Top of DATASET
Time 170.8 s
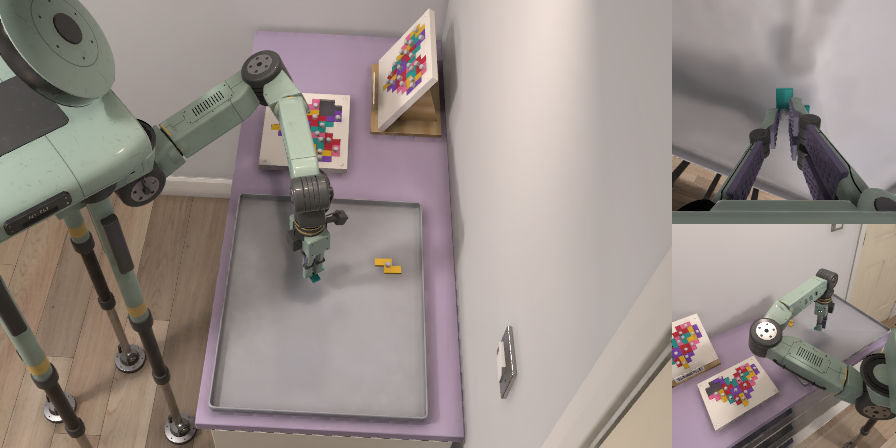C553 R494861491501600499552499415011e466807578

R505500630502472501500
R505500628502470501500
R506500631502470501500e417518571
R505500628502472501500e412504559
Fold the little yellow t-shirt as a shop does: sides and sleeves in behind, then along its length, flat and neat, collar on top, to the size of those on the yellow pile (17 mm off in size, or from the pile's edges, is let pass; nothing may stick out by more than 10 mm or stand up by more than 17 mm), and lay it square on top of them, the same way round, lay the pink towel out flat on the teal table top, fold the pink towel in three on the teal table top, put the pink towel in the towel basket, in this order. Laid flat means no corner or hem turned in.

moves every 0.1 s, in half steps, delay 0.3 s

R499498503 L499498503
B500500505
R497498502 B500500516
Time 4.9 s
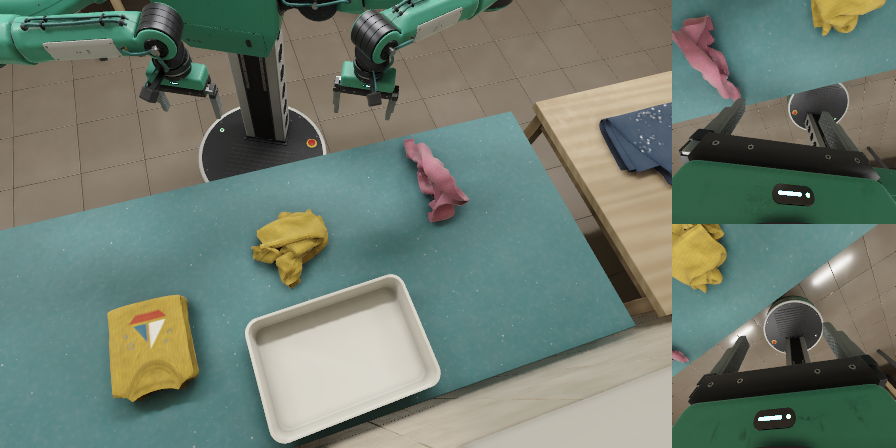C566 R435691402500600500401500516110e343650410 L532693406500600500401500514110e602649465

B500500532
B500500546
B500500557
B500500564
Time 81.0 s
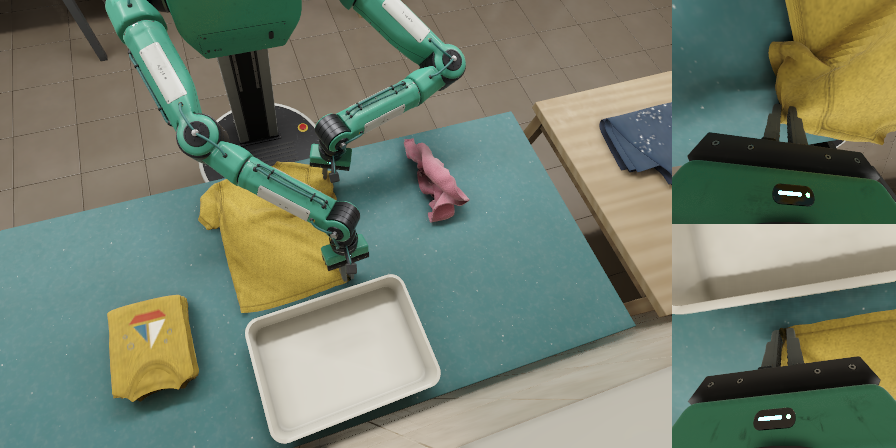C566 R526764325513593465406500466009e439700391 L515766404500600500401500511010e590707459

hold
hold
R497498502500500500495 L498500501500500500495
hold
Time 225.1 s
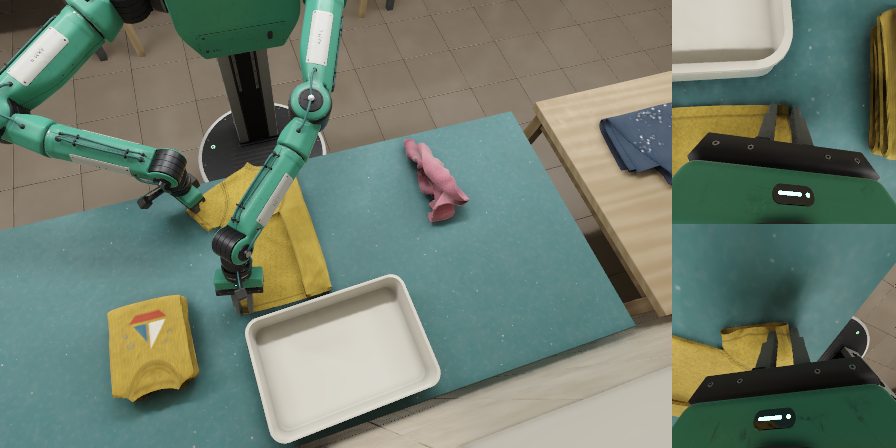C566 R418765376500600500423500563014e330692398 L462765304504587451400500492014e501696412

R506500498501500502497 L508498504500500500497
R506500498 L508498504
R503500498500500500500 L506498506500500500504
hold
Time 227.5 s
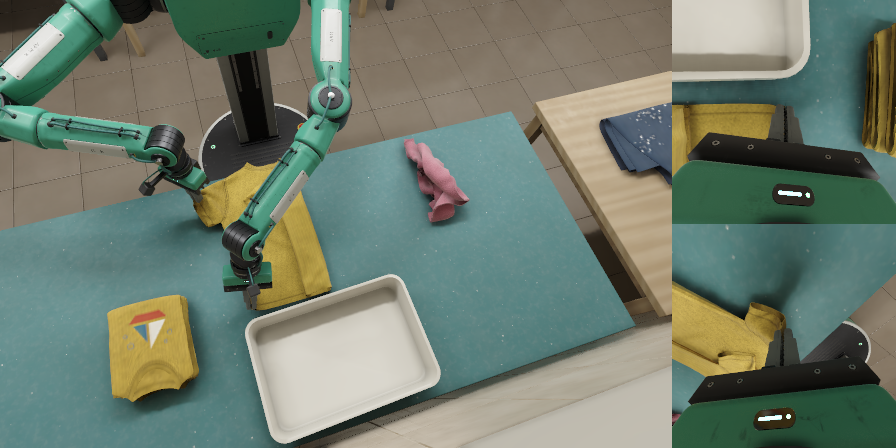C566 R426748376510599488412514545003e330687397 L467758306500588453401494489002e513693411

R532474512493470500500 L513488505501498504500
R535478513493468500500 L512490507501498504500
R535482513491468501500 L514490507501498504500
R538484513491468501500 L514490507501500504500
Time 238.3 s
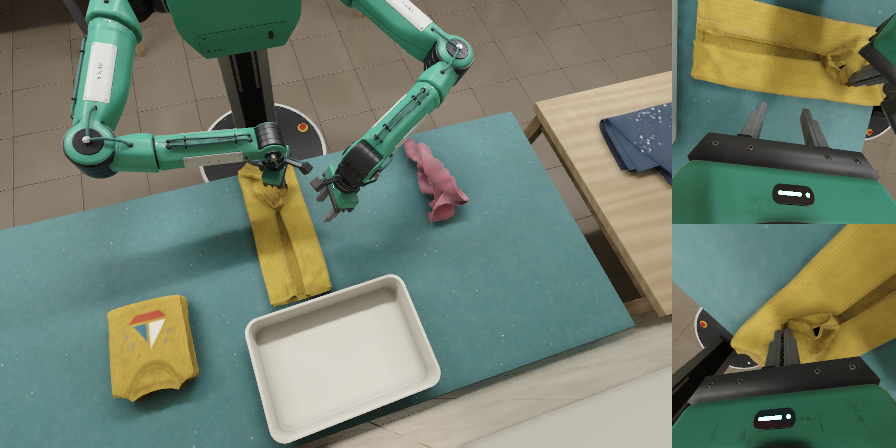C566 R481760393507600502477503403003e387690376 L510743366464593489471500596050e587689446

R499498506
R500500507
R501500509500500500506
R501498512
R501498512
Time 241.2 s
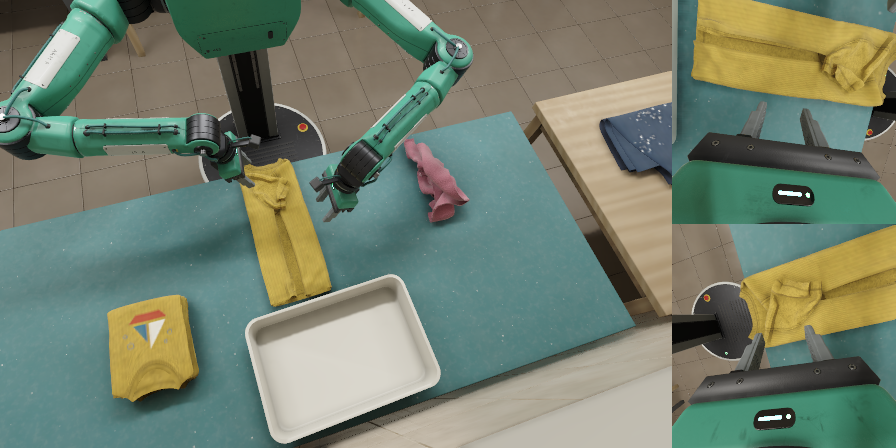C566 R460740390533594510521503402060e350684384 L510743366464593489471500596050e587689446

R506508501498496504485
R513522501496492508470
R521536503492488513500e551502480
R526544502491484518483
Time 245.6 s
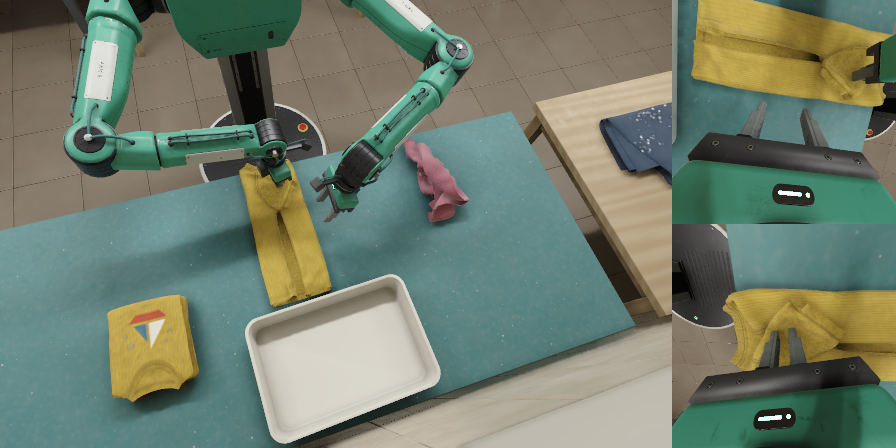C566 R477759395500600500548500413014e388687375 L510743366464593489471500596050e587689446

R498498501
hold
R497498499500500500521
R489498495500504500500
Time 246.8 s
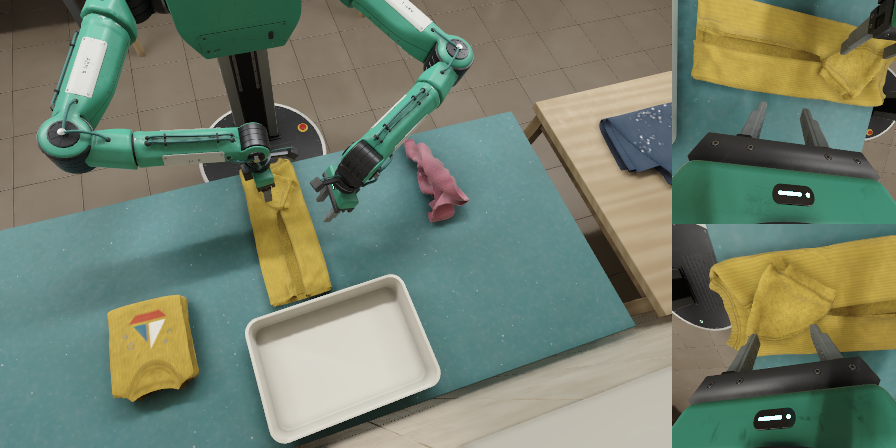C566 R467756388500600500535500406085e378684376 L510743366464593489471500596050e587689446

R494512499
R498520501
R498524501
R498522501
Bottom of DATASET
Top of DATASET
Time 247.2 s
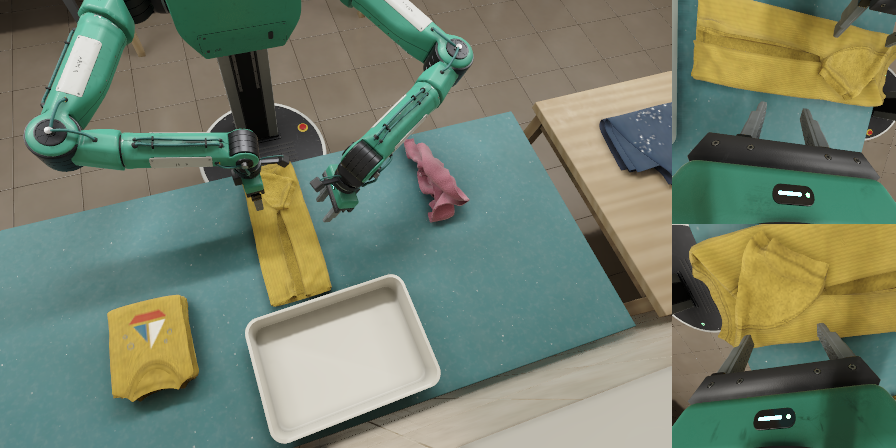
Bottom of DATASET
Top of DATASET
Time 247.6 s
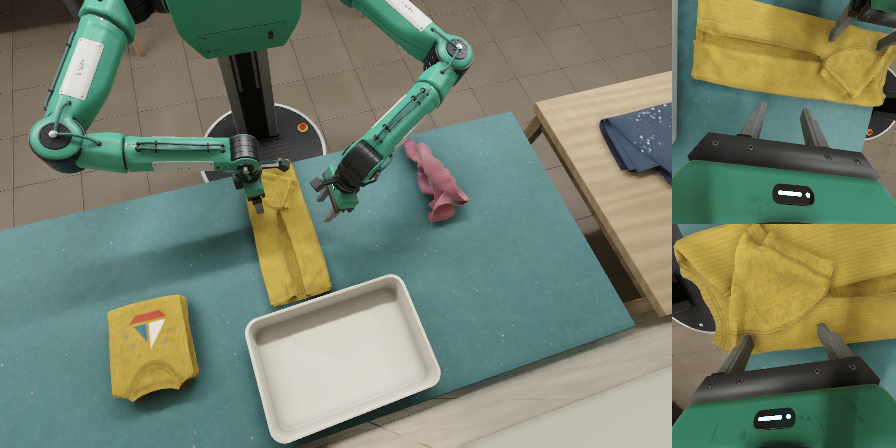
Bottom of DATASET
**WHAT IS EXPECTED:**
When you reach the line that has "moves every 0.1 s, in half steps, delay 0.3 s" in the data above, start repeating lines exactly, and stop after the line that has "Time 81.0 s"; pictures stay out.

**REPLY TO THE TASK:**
moves every 0.1 s, in half steps, delay 0.3 s

R499498503 L499498503
B500500505
R497498502 B500500516
Time 4.9 s
C566 R435691402500600500401500516110e343650410 L532693406500600500401500514110e602649465

B500500532
B500500546
B500500557
B500500564
Time 81.0 s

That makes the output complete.